II: 1) Find the length of the segment AB by the formula: AB2 = (xB – xA) 2 + (yB – yA) 2 = (3 – 2) 2 + (3 – 5) 2 = 1 + 4 = 5, whence AB = √5.
2) Find the length of the segment AC by the formula: AC2 = (xC – xA) 2 + (yC – yA) 2 = (- 1 – 2) 2 + (4 – 5) 2 = 9 + 1 = 10, whence AC = √ ten.
3) Find the length of the segment BC by the formula: BC2 = (xC – xB) 2 + (yC – yB) 2 = (- 1 – 3) 2 + (4 – 3) 2 = 16 + 1 = 17, whence BC = √ 17.
4) Then we have: PABC = AB + AC + BC = √5 + √10 + √17.

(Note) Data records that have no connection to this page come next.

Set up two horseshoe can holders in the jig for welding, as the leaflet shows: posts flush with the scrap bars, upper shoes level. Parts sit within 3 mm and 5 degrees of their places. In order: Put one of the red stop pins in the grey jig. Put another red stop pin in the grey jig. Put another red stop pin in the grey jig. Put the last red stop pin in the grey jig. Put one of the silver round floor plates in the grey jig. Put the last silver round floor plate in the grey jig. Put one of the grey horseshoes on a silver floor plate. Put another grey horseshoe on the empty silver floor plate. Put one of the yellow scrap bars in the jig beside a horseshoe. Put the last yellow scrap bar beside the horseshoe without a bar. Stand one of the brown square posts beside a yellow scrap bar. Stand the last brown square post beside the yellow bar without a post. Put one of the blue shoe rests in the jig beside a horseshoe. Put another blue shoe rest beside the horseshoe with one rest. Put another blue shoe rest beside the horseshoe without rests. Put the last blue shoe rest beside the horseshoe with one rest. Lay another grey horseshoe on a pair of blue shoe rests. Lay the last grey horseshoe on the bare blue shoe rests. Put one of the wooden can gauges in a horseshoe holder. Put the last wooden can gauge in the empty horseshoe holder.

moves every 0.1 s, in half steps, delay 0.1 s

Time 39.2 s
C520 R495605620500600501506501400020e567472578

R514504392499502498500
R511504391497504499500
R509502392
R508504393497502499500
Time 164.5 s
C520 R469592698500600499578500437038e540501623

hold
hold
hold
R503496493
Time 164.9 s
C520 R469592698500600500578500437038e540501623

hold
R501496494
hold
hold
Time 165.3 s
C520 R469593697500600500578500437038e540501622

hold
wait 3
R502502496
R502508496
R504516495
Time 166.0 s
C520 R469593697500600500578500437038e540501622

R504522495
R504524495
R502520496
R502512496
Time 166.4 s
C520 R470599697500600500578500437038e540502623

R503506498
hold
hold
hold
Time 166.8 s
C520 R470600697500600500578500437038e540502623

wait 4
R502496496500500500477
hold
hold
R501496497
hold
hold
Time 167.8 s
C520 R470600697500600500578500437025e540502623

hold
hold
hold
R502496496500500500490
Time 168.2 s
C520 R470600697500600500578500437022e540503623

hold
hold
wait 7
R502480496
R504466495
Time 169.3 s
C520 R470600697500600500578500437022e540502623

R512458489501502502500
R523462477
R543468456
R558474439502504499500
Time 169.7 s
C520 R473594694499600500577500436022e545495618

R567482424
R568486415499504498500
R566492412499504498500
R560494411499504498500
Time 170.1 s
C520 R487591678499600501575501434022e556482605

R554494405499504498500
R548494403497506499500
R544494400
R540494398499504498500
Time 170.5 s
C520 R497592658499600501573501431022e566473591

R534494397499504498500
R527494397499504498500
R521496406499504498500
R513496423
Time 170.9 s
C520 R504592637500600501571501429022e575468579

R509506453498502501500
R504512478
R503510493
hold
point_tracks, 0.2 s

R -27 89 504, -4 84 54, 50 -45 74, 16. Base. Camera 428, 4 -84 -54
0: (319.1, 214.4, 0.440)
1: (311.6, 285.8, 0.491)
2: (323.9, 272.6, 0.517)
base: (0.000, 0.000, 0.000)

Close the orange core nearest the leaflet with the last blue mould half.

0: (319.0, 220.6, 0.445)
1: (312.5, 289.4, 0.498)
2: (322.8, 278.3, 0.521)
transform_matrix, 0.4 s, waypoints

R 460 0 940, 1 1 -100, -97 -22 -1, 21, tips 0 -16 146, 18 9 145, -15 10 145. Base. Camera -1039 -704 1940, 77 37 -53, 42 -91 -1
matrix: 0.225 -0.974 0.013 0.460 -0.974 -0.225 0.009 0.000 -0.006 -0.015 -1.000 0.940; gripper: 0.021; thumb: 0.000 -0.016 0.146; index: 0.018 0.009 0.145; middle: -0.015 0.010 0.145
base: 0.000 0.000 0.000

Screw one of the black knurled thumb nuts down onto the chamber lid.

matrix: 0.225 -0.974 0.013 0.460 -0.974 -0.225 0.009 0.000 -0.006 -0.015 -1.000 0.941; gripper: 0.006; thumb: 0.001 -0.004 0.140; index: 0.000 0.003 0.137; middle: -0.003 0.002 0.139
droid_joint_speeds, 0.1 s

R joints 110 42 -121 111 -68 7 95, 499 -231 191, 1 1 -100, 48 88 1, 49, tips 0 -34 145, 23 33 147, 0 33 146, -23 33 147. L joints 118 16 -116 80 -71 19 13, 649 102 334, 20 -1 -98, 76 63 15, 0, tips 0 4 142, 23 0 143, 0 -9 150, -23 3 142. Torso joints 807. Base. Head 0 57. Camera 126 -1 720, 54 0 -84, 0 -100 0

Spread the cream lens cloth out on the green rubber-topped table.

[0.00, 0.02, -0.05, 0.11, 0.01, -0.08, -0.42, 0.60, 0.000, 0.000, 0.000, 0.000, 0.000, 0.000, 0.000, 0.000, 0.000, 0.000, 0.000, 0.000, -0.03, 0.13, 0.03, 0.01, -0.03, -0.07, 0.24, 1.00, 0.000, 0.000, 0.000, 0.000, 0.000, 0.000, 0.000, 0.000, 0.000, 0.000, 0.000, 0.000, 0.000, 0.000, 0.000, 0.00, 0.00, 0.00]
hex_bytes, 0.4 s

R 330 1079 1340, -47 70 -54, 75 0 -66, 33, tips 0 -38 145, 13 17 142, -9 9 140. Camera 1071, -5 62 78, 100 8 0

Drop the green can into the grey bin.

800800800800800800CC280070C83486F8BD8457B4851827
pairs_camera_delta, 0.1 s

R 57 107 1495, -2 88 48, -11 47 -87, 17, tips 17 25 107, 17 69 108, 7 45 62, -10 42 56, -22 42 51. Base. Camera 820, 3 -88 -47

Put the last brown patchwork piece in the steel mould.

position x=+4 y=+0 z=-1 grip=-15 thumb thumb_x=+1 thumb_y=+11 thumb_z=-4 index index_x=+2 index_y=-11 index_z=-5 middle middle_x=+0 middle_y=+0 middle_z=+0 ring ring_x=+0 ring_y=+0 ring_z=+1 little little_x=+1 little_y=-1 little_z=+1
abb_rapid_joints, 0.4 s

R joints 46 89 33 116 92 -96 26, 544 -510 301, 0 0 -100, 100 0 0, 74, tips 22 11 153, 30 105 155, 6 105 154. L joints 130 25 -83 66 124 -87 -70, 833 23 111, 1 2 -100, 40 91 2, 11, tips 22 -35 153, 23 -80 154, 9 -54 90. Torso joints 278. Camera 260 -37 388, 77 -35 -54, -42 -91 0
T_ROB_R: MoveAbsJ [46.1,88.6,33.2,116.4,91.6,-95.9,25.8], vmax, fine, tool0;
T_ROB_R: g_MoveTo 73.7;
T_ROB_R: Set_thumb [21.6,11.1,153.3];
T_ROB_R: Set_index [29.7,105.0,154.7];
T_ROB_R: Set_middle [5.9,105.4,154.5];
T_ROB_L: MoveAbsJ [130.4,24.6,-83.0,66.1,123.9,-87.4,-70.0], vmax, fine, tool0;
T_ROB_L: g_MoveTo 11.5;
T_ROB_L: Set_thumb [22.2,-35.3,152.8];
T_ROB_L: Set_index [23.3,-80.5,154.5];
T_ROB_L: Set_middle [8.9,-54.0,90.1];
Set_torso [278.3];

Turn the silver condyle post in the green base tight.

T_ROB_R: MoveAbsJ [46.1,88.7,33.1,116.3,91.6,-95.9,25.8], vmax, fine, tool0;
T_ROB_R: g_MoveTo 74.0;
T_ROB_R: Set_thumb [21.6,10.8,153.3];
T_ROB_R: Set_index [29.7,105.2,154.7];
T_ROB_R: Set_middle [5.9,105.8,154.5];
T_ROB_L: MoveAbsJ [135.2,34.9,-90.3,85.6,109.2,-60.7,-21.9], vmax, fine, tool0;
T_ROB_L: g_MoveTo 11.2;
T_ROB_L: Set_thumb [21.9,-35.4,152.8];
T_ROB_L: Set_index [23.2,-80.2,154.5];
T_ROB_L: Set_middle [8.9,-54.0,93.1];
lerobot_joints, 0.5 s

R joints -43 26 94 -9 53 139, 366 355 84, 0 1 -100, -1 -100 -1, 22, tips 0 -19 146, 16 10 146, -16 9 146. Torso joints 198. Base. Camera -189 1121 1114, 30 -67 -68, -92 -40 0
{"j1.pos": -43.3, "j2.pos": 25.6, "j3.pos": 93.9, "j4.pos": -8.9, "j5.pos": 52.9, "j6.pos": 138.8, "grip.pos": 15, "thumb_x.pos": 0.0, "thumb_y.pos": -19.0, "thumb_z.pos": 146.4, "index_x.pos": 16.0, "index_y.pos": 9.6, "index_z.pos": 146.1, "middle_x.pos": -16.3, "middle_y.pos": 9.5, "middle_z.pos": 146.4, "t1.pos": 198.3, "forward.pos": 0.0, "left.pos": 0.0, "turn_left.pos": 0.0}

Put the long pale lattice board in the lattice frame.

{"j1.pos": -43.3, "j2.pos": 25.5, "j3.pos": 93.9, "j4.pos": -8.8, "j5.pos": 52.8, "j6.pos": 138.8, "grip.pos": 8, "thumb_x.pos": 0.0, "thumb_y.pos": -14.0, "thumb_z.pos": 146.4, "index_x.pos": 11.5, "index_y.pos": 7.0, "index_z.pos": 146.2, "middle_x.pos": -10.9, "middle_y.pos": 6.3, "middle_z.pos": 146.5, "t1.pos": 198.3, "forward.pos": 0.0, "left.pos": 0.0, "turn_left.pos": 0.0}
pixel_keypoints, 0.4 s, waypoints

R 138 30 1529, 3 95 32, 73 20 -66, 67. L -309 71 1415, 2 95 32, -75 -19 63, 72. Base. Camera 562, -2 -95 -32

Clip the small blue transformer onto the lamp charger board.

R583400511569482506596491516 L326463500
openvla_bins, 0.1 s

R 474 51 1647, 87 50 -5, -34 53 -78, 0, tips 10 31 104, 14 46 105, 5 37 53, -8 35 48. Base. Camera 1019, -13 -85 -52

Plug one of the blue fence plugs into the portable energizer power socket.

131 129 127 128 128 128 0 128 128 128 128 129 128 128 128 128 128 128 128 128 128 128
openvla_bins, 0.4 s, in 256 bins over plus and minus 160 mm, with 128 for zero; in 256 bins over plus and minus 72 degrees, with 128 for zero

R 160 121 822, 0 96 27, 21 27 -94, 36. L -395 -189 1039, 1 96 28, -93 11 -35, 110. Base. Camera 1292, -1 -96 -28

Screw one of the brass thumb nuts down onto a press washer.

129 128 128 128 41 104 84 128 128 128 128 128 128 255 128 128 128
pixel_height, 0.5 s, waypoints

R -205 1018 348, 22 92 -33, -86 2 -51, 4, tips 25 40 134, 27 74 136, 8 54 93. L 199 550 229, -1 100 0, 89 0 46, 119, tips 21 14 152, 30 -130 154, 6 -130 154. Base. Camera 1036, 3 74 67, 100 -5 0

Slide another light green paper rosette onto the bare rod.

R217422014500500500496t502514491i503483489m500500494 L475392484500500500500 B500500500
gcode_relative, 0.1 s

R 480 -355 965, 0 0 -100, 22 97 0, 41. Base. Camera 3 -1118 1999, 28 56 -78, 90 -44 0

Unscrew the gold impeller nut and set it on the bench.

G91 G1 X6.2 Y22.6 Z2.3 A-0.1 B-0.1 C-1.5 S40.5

III: 1) Find the semiperimeter of triangle ABC: p = PABC / 2 = (√5 + √10 + √17) / 2. Then:
p – AB = (√10 + √17 – √5) / 2;
p – AC = (√5 + √17 – √10) / 2;
p – BC = (√5 + √10 – √17) / 2;
2) Then, according to Heron’s formula, we have: SABC = √ (p * (p – AB) * (p – AC) * (p – BC)) = 3.5.

IV: 1) We have, by the theorem of cosines in triangle ABC: AC2 = AB2 + BC2 – 2AB * BC * cos (B), 10 = 5 + 17 – 2 * √85 * cos (B), whence B = arccos (6 / √85).
2) We have, by the theorem of cosines in triangle ABC: BC2 = AC2 + AB2 – 2AC * AB * cos (A), 17 = 10 + 5 – 2 * √50 * cos (A), whence A = arccos (- √2 / ten).
3) Since the sum of the angles of the triangle is 180o, then C = 180o – arccos (6 / √85) – arccos (- √2 / 10).

ANSWER: √13 / 2 – the required length of the median, √5 + √10 + √17 – perimeter, 3.5 – area, angle A = arccos (- √2 / 10), angle B = arccos (6 / √85) and the angle C = 180o – arccos (6 / √85) – arccos (- √2 / 10).